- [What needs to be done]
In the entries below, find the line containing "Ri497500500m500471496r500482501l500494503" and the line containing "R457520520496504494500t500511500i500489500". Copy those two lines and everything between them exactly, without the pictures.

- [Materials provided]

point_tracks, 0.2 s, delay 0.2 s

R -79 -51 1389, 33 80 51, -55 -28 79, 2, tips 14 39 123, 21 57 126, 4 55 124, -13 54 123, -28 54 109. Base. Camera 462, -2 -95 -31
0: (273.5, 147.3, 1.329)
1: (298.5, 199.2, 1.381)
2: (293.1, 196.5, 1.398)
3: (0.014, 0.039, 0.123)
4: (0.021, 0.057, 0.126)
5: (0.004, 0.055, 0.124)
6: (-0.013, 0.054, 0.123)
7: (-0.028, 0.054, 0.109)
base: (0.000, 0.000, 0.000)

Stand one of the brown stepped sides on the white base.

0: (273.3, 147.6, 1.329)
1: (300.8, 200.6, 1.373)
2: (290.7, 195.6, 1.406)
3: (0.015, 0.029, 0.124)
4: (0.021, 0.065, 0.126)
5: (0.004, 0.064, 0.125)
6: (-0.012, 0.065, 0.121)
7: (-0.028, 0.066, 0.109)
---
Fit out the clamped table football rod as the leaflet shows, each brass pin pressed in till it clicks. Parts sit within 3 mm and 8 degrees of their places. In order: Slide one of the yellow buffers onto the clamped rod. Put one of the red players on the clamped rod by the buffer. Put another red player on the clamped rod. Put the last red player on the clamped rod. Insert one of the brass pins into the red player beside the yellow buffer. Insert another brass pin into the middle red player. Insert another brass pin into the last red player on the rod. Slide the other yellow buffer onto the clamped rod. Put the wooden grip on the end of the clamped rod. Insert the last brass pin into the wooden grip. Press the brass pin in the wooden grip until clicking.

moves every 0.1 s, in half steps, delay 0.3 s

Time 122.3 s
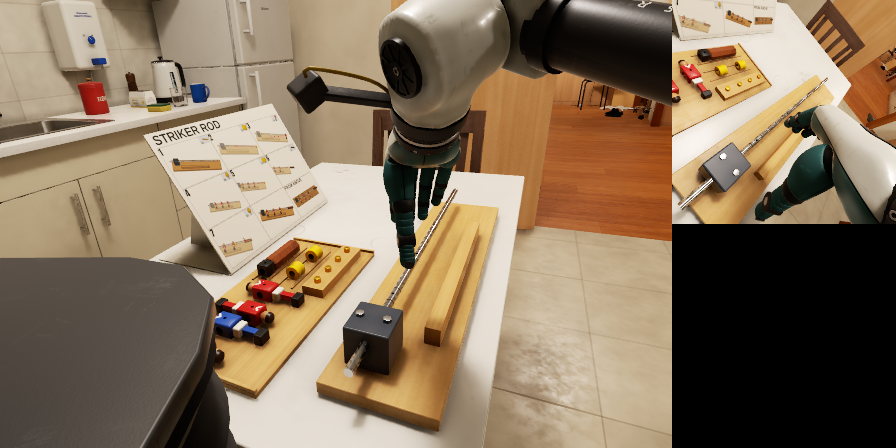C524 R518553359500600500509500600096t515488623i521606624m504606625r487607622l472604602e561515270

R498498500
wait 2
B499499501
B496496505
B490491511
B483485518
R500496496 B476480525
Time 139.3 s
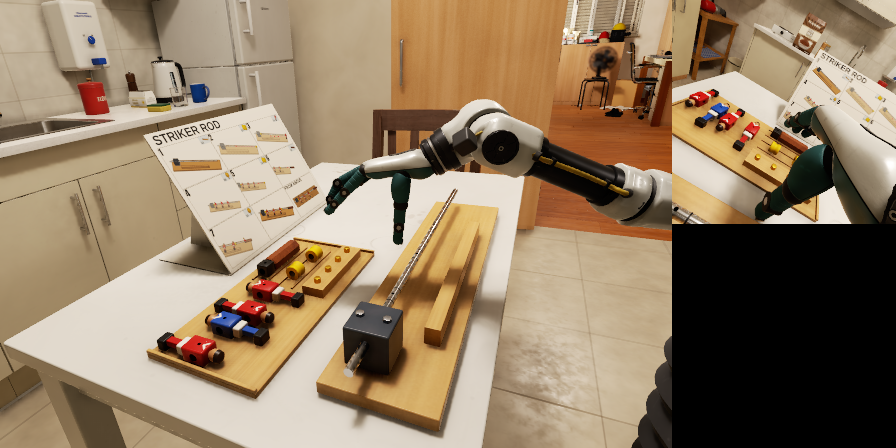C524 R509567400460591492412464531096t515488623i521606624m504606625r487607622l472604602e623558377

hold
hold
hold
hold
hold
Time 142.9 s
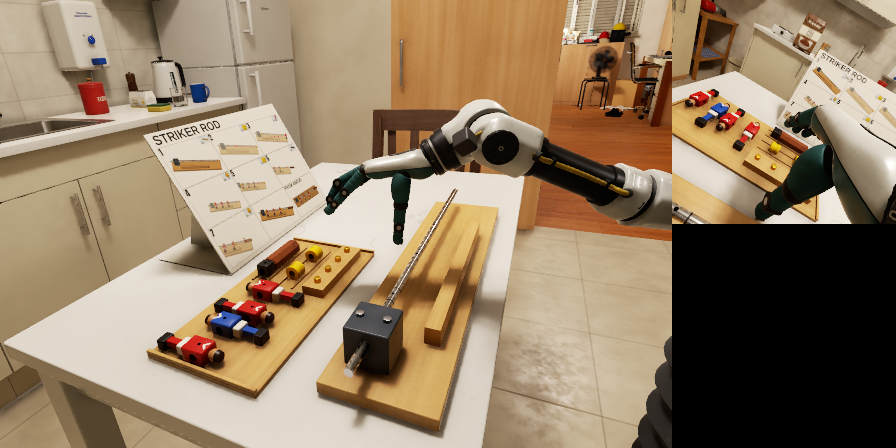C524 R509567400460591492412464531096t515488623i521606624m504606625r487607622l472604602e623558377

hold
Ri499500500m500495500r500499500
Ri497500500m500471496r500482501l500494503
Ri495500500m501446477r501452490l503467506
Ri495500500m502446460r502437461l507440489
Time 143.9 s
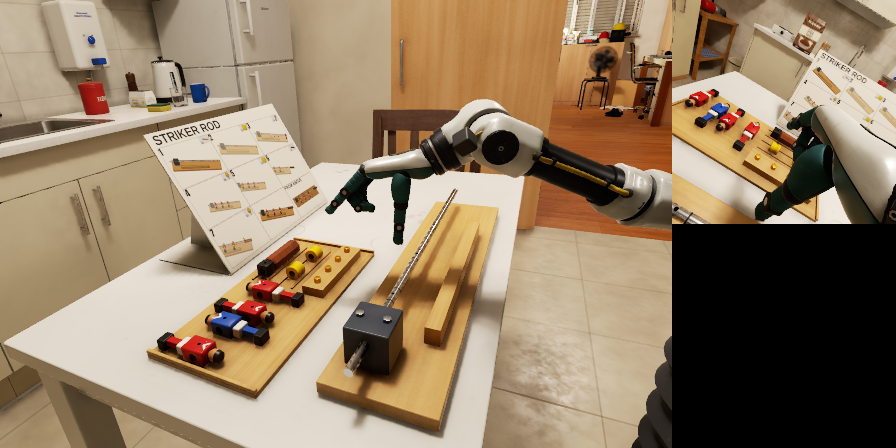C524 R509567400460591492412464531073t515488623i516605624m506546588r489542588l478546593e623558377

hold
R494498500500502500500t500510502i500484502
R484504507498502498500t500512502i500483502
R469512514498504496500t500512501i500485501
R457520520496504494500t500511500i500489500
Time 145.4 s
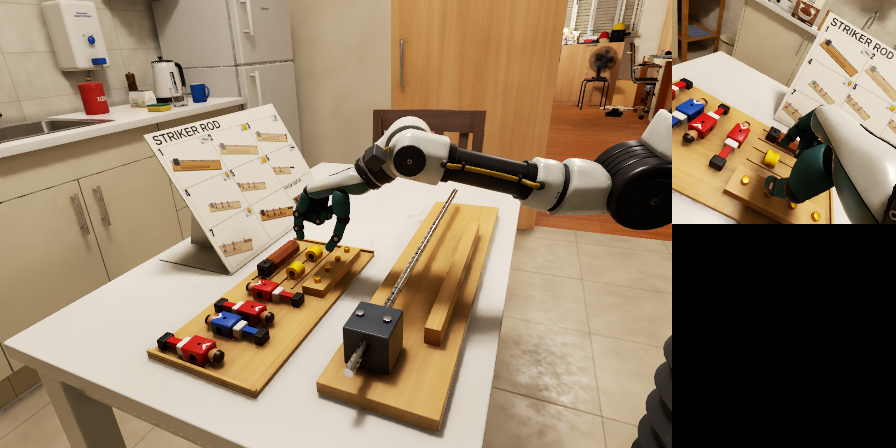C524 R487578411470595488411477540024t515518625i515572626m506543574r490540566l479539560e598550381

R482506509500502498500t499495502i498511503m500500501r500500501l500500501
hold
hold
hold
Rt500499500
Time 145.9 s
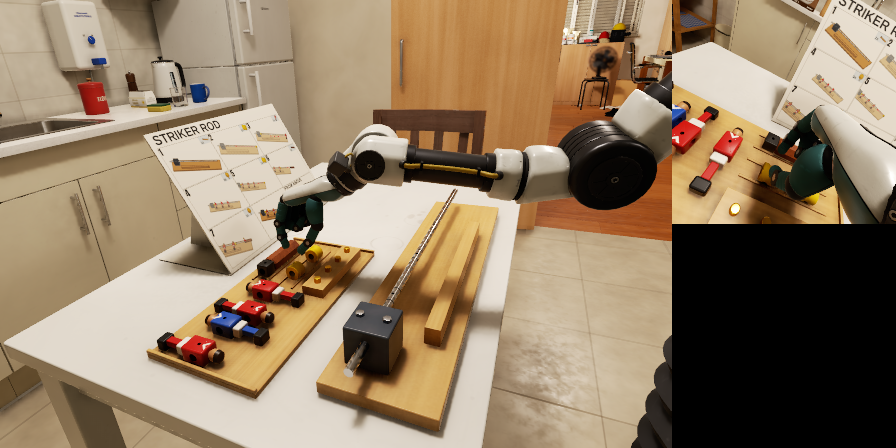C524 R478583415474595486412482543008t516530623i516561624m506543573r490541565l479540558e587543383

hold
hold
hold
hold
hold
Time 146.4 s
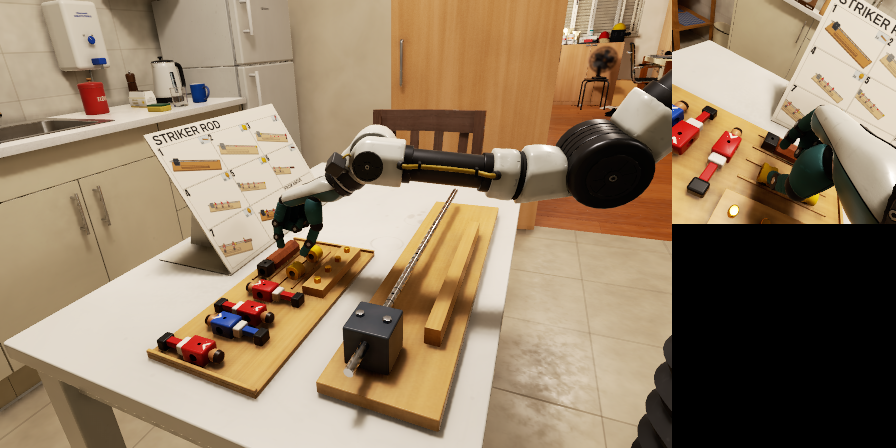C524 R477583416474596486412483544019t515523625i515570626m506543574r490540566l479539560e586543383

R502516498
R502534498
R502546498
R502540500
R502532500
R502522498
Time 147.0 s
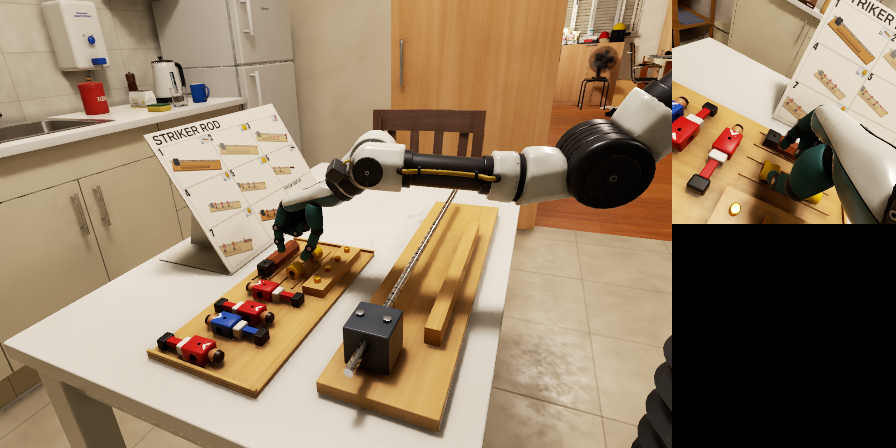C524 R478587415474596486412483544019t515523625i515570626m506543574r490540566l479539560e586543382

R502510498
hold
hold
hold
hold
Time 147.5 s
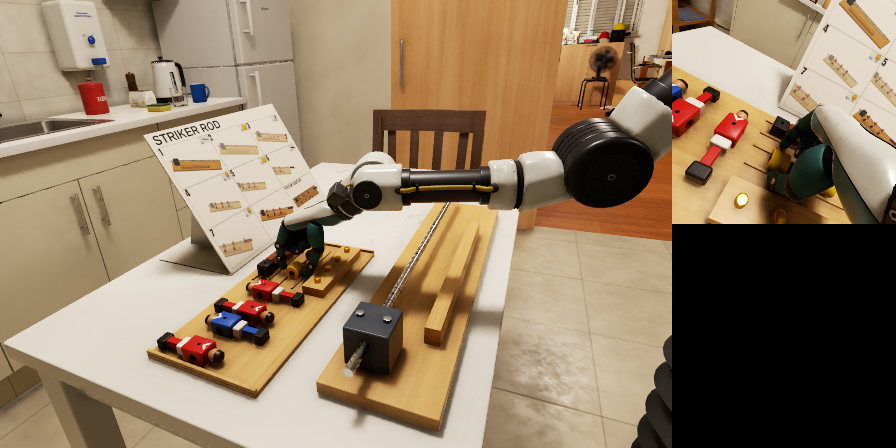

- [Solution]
Ri497500500m500471496r500482501l500494503
Ri495500500m501446477r501452490l503467506
Ri495500500m502446460r502437461l507440489
Time 143.9 s
C524 R509567400460591492412464531073t515488623i516605624m506546588r489542588l478546593e623558377

hold
R494498500500502500500t500510502i500484502
R484504507498502498500t500512502i500483502
R469512514498504496500t500512501i500485501
R457520520496504494500t500511500i500489500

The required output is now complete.